10) Alastair Macphee:
I immediately contacted the
Pacific Information Bureau
, whose Head Office was in Wellington, New Zealand. I hoped I might be able to phone Macphee, or even meet him. The Human Resources Department for the P.I.B. told me, however, that he had retired long ago. For at least a decade, his monthly pension had been forwarded to various remote islands. Several years ago, the cheques began to be returned, uncashed. Macphee himself was presumed dead.

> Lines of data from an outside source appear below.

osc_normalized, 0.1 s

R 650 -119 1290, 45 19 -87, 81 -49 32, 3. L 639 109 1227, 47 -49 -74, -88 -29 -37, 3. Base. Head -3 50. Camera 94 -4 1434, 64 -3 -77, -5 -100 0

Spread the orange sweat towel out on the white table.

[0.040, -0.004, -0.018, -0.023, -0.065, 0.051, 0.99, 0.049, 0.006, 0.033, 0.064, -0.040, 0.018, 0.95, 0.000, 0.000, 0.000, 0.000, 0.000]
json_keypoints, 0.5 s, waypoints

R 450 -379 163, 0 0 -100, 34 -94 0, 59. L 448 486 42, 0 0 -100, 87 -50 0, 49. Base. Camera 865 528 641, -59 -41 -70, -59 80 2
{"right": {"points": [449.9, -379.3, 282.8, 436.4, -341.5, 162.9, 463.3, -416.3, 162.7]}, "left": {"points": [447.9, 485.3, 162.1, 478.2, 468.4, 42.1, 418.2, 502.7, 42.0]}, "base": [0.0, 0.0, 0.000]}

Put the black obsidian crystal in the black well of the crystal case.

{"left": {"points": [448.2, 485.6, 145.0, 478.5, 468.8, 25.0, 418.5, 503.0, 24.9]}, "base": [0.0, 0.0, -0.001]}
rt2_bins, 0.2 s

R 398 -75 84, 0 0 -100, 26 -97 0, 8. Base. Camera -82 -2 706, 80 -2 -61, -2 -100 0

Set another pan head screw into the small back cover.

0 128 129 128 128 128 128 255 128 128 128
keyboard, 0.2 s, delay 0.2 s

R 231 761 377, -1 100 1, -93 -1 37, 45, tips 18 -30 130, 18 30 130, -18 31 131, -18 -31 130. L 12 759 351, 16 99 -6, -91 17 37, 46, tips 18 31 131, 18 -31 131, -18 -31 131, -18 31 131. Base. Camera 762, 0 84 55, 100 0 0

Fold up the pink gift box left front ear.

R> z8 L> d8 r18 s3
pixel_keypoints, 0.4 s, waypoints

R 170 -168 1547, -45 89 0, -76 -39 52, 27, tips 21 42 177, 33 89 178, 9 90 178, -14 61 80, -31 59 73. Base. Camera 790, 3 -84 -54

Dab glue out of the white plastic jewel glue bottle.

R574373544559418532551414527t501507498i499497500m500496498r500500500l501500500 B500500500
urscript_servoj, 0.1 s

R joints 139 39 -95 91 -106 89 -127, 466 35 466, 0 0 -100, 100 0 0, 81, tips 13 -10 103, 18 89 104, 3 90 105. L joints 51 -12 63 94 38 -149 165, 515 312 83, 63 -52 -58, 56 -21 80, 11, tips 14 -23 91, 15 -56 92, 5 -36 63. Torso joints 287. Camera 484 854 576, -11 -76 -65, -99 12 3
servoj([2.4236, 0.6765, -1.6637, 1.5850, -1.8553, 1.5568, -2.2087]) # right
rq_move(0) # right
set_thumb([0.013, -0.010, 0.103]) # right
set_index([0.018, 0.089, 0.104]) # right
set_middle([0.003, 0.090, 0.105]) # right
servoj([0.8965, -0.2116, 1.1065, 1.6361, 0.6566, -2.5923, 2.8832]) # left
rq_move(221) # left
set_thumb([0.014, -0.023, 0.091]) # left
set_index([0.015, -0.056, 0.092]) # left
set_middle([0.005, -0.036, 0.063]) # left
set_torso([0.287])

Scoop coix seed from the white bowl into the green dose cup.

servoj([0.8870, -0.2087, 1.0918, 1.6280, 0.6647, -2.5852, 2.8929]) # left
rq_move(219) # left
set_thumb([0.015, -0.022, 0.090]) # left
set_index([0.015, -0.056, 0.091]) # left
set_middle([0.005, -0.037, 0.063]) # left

11) Rowland’s Consort and daughter:
This was the least fruitful line of inquiry. Apparently the custom in the Manu Highlands was for widows and orphans to be adopted by other members of the tribe and to change their names accordingly. Since I’d no idea of their original names anyway, I abandoned the search.

12) Thomas Vanderlinden:
Out of curiosity, I paid a visit to the History Department at Camberloo University, where he’d been on the faculty for thirty-five years till his retirement. The Chair of the Department was a plump, nattily dressed man who said he only vaguely remembered Thomas as an old-fashioned scholar who’d dabbled in the Renaissance:
“He was one of those amateurish types who managed to survive in academia at a time when standards weren’t so rigorous as nowadays. I can’t imagine why anyone should be interested in him.”
I smiled (inwardly, of course). Thomas had once referred to this same Chair of History as a “total pisspot.” He’d seen my surprise at his use of such language and assured me it was a perfectly respectable term of abuse—in the sixteenth century.

13) The Bizwas:
This was perhaps the most astonishing discovery. I came across an article in
Anthropological Investigations
(vol. lxvii), from more than half a century ago. It was written by Rowland Vanderlinden himself and is illuminating.

A Bizwa Custom

One night, the District Commissioner and I were invited to the dining hut as guests of the tribe and were greeted by the Chief, who was a woman. Like most Bizwa women, she was quite tall and muscular with a shaved skull. Her all-male councillors were at least a head shorter than she was.

The Commissioner greeted her on behalf of the Government and presented her with a roll of silk.